Experiment Test Plan: Ad Scheduling Policy B vs A
Context
-
Objective: Evaluate a new ad scheduling policy (B) against status quo (A).
-
Readout window: 2025-08-26 to 2025-09-01 (inclusive), i.e., last 7 days ending today (2025-09-01).
-
Users can interact across web, iOS, and Android with multiple impressions per day. Known seasonality by day-of-week and time-of-day. Some creatives are long-form video.
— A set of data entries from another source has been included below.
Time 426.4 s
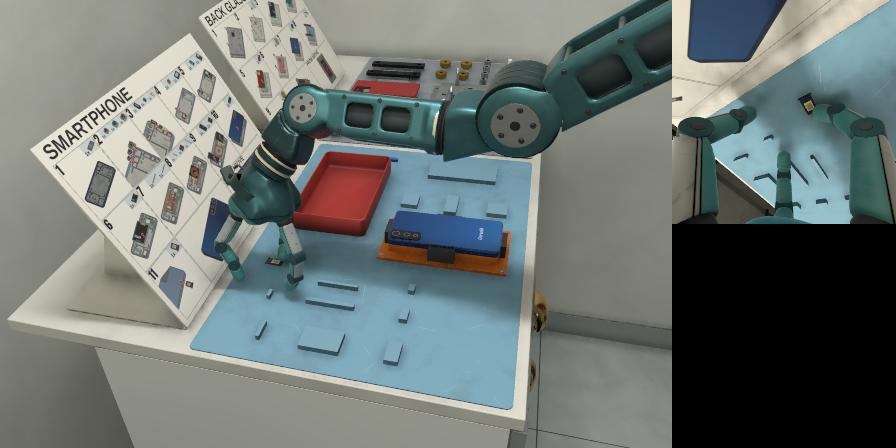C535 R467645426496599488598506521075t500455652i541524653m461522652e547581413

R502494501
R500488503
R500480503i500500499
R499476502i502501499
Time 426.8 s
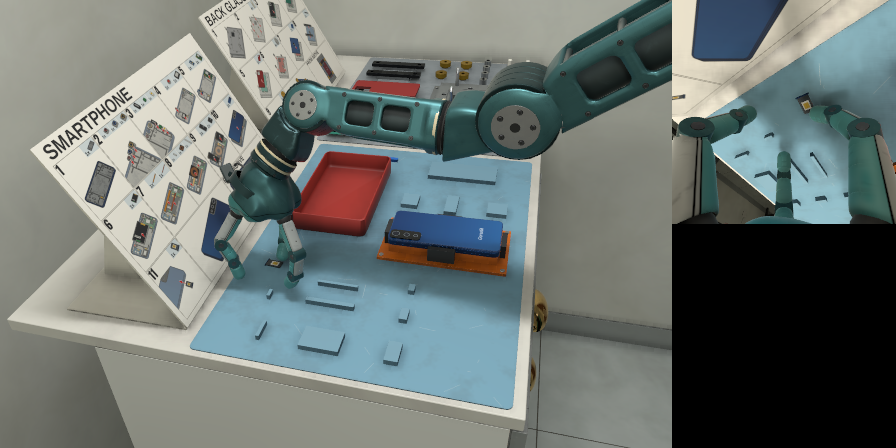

Offline conversions (site visits) arrive with a 24–48 hour delay.
-
Primary KPI: watch_time_per_impression (seconds).
-
Guardrails: CTR, skip_rate, daily_active_users (DAU), complaint_rate.
Tasks
Provide a precise test plan and analysis procedure addressing the following, with justifications:
-
Randomization unit and exposure control
-
Choose user-level, device-level, or impression-level randomization.
-
Describe exposure caps and how to prevent cross-contamination across platforms and time slots.
-
Specify the hashing/bucketing key.
-
Stratification and variance reduction
-
Specify strata (e.g., platform × day-of-week × time-slot).
-
State whether CUPED will be used, with exact pre-period dates.
-
Define the CUPED covariate and show the adjusted estimator formula.
-
Metric definitions
-
Formalize primary KPI and guardrails (numerators/denominators).
-
State whether analysis is intent-to-treat.
-
Explicitly handle zeros and outliers (e.g., winsorization rules).
-
Tail choice and statistical test
-
Justify one-tailed vs two-tailed for the primary KPI.
-
Choose an appropriate test (e.g., Welch’s t, stratified difference-in-means, or permutation) and provide the test statistic.
-
Sample size and stopping
-
Compute or outline the per-variant sample size for a +5% lift in mean watch_time_per_impression, baseline mean 42s, SD 55s, alpha=0.05 (two-sided), power=0.8.
-
Describe any sequential monitoring rule (e.g., always-valid methods) if interim looks are planned.
-
Readout
-
Define the exact 95% CI to report and how to pool across strata.
-
Explain multiple-testing adjustments for guardrails (e.g., Holm).
-
Include at least two diagnostic checks for randomization balance and two for seasonality/novelty effects.
-
Sensitivity to delayed offline conversions
-
Describe how you would re-run the analysis if offline conversions are incomplete for the last 48 hours, and how that affects the readout window.